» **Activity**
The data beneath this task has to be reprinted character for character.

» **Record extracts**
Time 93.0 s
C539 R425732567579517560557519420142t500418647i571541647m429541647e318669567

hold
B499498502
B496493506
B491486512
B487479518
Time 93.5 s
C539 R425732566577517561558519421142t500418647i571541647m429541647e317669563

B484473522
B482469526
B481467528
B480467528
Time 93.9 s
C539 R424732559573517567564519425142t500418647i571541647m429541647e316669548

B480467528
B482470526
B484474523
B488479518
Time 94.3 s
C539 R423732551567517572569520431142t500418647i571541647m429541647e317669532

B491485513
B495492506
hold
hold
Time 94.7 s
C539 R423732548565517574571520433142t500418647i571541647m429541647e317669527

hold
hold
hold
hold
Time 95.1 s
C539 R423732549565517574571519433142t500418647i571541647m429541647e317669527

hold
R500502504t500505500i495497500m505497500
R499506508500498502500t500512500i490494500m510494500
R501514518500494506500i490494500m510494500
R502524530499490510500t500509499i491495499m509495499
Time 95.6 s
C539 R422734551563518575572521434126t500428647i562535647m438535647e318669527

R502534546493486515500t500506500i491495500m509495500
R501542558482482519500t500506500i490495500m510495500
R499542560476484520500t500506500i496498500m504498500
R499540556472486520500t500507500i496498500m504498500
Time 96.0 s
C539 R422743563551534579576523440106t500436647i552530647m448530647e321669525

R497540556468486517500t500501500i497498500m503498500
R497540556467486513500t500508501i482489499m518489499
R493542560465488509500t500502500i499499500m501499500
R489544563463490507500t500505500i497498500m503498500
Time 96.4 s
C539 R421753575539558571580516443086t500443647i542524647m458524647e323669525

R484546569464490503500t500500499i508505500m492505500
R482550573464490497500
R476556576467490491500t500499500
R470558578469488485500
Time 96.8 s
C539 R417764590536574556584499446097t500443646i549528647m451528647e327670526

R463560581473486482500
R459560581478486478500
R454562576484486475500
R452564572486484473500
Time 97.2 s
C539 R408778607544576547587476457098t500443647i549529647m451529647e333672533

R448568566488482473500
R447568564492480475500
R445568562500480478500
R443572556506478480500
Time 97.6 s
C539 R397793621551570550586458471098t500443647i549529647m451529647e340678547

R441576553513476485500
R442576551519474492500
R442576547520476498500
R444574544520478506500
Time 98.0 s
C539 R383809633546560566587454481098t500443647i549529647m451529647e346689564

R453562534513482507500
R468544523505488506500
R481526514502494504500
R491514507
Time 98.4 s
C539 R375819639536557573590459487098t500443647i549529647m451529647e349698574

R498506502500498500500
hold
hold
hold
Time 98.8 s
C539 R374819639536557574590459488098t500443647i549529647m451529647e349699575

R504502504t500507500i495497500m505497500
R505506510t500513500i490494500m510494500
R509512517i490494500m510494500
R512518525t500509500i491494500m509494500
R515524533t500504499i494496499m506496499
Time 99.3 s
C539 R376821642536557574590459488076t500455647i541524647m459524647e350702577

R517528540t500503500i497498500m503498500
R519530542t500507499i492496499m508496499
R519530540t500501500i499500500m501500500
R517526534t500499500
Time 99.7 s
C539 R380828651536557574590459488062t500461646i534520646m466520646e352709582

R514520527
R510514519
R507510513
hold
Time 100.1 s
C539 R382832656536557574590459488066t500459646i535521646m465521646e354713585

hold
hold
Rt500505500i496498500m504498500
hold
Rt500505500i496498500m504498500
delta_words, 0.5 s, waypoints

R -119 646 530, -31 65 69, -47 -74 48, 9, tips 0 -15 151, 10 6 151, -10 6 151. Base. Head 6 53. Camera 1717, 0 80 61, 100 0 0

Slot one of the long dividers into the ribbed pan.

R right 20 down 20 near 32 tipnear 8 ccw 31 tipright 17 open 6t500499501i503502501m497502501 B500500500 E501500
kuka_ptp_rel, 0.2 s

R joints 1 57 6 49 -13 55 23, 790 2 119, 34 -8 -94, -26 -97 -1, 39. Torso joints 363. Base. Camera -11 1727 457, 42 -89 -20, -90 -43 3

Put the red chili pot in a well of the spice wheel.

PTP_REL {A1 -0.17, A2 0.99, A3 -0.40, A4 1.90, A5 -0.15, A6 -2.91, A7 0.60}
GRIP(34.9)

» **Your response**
Time 93.0 s
C539 R425732567579517560557519420142t500418647i571541647m429541647e318669567

hold
B499498502
B496493506
B491486512
B487479518
Time 93.5 s
C539 R425732566577517561558519421142t500418647i571541647m429541647e317669563

B484473522
B482469526
B481467528
B480467528
Time 93.9 s
C539 R424732559573517567564519425142t500418647i571541647m429541647e316669548

B480467528
B482470526
B484474523
B488479518
Time 94.3 s
C539 R423732551567517572569520431142t500418647i571541647m429541647e317669532

B491485513
B495492506
hold
hold
Time 94.7 s
C539 R423732548565517574571520433142t500418647i571541647m429541647e317669527

hold
hold
hold
hold
Time 95.1 s
C539 R423732549565517574571519433142t500418647i571541647m429541647e317669527

hold
R500502504t500505500i495497500m505497500
R499506508500498502500t500512500i490494500m510494500
R501514518500494506500i490494500m510494500
R502524530499490510500t500509499i491495499m509495499
Time 95.6 s
C539 R422734551563518575572521434126t500428647i562535647m438535647e318669527

R502534546493486515500t500506500i491495500m509495500
R501542558482482519500t500506500i490495500m510495500
R499542560476484520500t500506500i496498500m504498500
R499540556472486520500t500507500i496498500m504498500
Time 96.0 s
C539 R422743563551534579576523440106t500436647i552530647m448530647e321669525

R497540556468486517500t500501500i497498500m503498500
R497540556467486513500t500508501i482489499m518489499
R493542560465488509500t500502500i499499500m501499500
R489544563463490507500t500505500i497498500m503498500
Time 96.4 s
C539 R421753575539558571580516443086t500443647i542524647m458524647e323669525

R484546569464490503500t500500499i508505500m492505500
R482550573464490497500
R476556576467490491500t500499500
R470558578469488485500
Time 96.8 s
C539 R417764590536574556584499446097t500443646i549528647m451528647e327670526

R463560581473486482500
R459560581478486478500
R454562576484486475500
R452564572486484473500
Time 97.2 s
C539 R408778607544576547587476457098t500443647i549529647m451529647e333672533

R448568566488482473500
R447568564492480475500
R445568562500480478500
R443572556506478480500
Time 97.6 s
C539 R397793621551570550586458471098t500443647i549529647m451529647e340678547

R441576553513476485500
R442576551519474492500
R442576547520476498500
R444574544520478506500
Time 98.0 s
C539 R383809633546560566587454481098t500443647i549529647m451529647e346689564

R453562534513482507500
R468544523505488506500
R481526514502494504500
R491514507
Time 98.4 s
C539 R375819639536557573590459487098t500443647i549529647m451529647e349698574

R498506502500498500500
hold
hold
hold
Time 98.8 s
C539 R374819639536557574590459488098t500443647i549529647m451529647e349699575

R504502504t500507500i495497500m505497500
R505506510t500513500i490494500m510494500
R509512517i490494500m510494500
R512518525t500509500i491494500m509494500
R515524533t500504499i494496499m506496499
Time 99.3 s
C539 R376821642536557574590459488076t500455647i541524647m459524647e350702577

R517528540t500503500i497498500m503498500
R519530542t500507499i492496499m508496499
R519530540t500501500i499500500m501500500
R517526534t500499500
Time 99.7 s
C539 R380828651536557574590459488062t500461646i534520646m466520646e352709582

R514520527
R510514519
R507510513
hold
Time 100.1 s
C539 R382832656536557574590459488066t500459646i535521646m465521646e354713585

hold
hold
Rt500505500i496498500m504498500
hold
Rt500505500i496498500m504498500
delta_words, 0.5 s, waypoints

R -119 646 530, -31 65 69, -47 -74 48, 9, tips 0 -15 151, 10 6 151, -10 6 151. Base. Head 6 53. Camera 1717, 0 80 61, 100 0 0

Slot one of the long dividers into the ribbed pan.

R right 20 down 20 near 32 tipnear 8 ccw 31 tipright 17 open 6t500499501i503502501m497502501 B500500500 E501500
kuka_ptp_rel, 0.2 s

R joints 1 57 6 49 -13 55 23, 790 2 119, 34 -8 -94, -26 -97 -1, 39. Torso joints 363. Base. Camera -11 1727 457, 42 -89 -20, -90 -43 3

Put the red chili pot in a well of the spice wheel.

PTP_REL {A1 -0.17, A2 0.99, A3 -0.40, A4 1.90, A5 -0.15, A6 -2.91, A7 0.60}
GRIP(34.9)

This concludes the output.